A Comparison between the Post- and Pre-dispersive Near Infrared Spectroscopy in Non-Destructive Brix Prediction Using Artificial Neural Network
Keywords:near infrared, pre-dispersive, post-dispersive, artificial neural network, pineapple Brix prediction
Even though near infrared (NIR) spectroscopy have been implemented in determining the Brix of pineapples, no traceable study compares the effects of different acquisition designs. Thus, this study aims to evaluate the prediction performance of both pre- and post-dispersive NIR sensing devices in non-destructive Brix prediction using artificial neural network (ANN). The pre-dispersive device has five narrowband light emitting diodes (LEDs) with different wavelengths and a photodiode detector, whereas the post-dispersive device has a bifurcated fiber optic, a broadband LED, and a spectral sensor.
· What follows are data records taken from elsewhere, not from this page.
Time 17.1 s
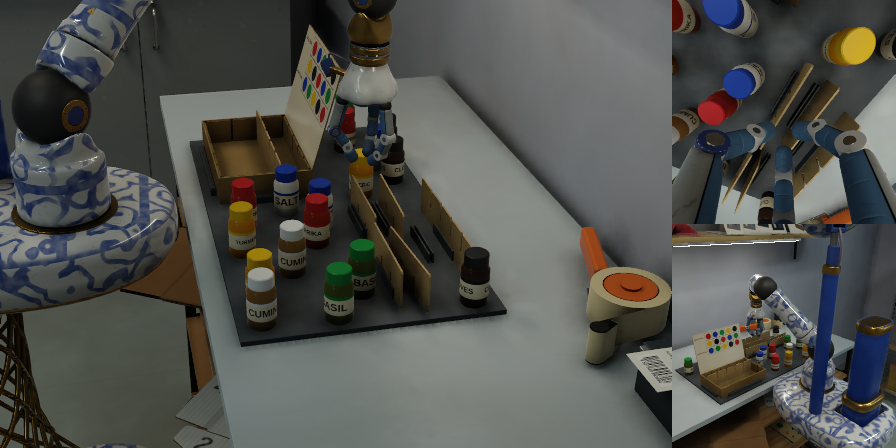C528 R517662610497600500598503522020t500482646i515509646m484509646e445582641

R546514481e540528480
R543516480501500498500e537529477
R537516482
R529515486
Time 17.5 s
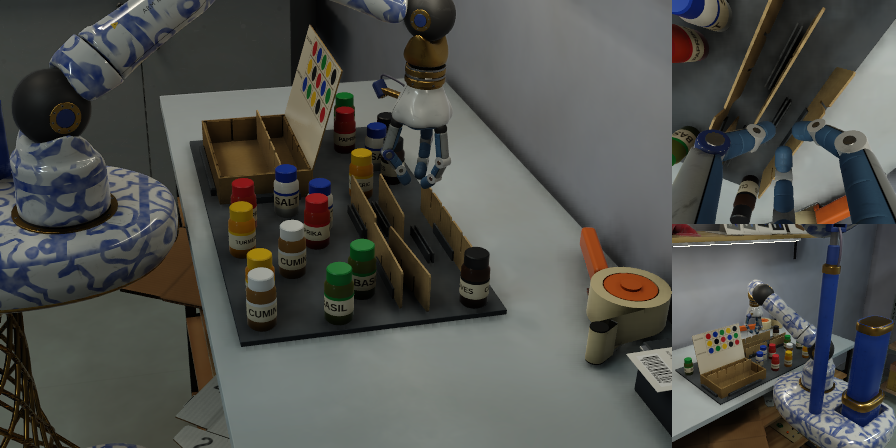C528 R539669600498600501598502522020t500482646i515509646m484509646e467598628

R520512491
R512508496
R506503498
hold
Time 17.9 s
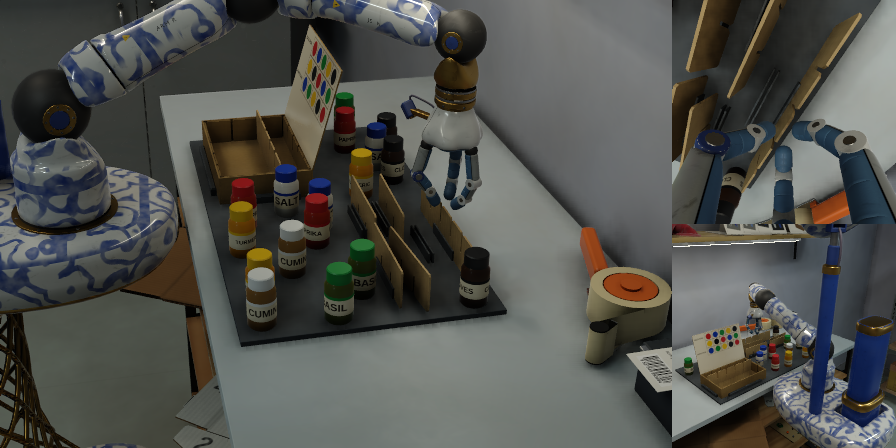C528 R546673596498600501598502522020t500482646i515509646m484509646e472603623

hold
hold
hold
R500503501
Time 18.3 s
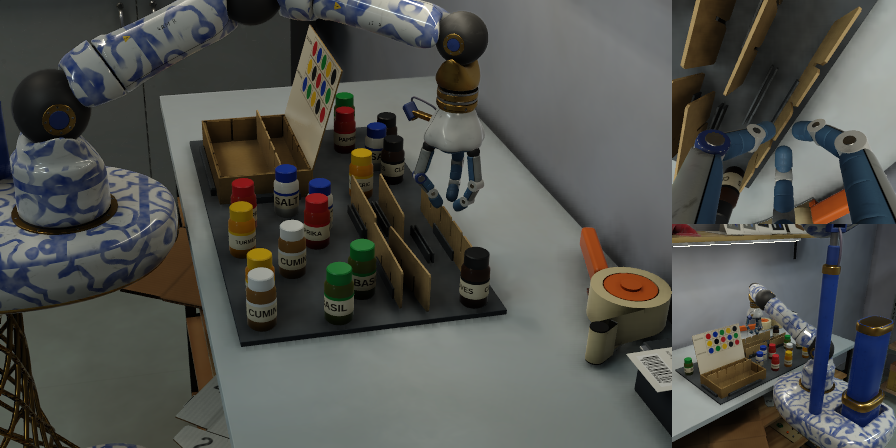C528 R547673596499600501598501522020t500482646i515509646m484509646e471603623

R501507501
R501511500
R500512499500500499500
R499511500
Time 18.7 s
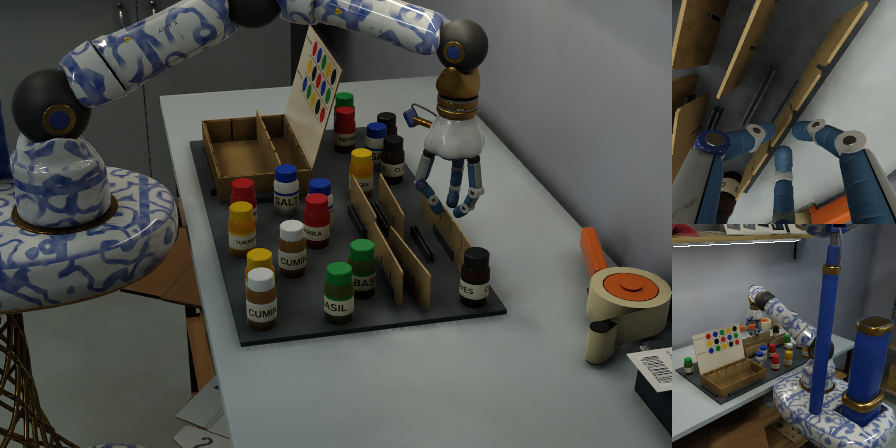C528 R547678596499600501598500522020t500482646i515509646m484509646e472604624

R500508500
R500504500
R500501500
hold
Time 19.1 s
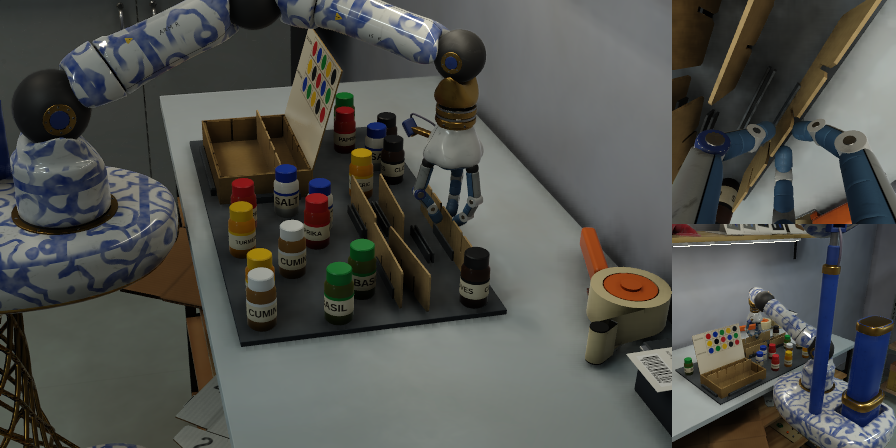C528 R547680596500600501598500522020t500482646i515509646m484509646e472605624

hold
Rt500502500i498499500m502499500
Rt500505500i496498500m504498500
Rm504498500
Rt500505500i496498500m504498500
First, the NIR diffuse reflectance was non-destructively collected using both NIR devices. Then, the collected diffuse reflectance was calibrated with the white and dark references, and then pre-processed using normalization and standard normal variate methods. After that, ANNs were built for both devices using the pre-processed data. Results show both devices are suitable for sample screening application with range error ratio (RER) of more than seven. Nevertheless, the ANN that trained using the post-dispersive device outperformed that trained using the pre-dispersive device with an 8.1% improvement of correlation coefficient of prediction (i.e. from 0.6853 to 0.7408), and a 5.7% improvement of root mean square error of prediction (i.e. from 1.3918 to 1.313°Brix).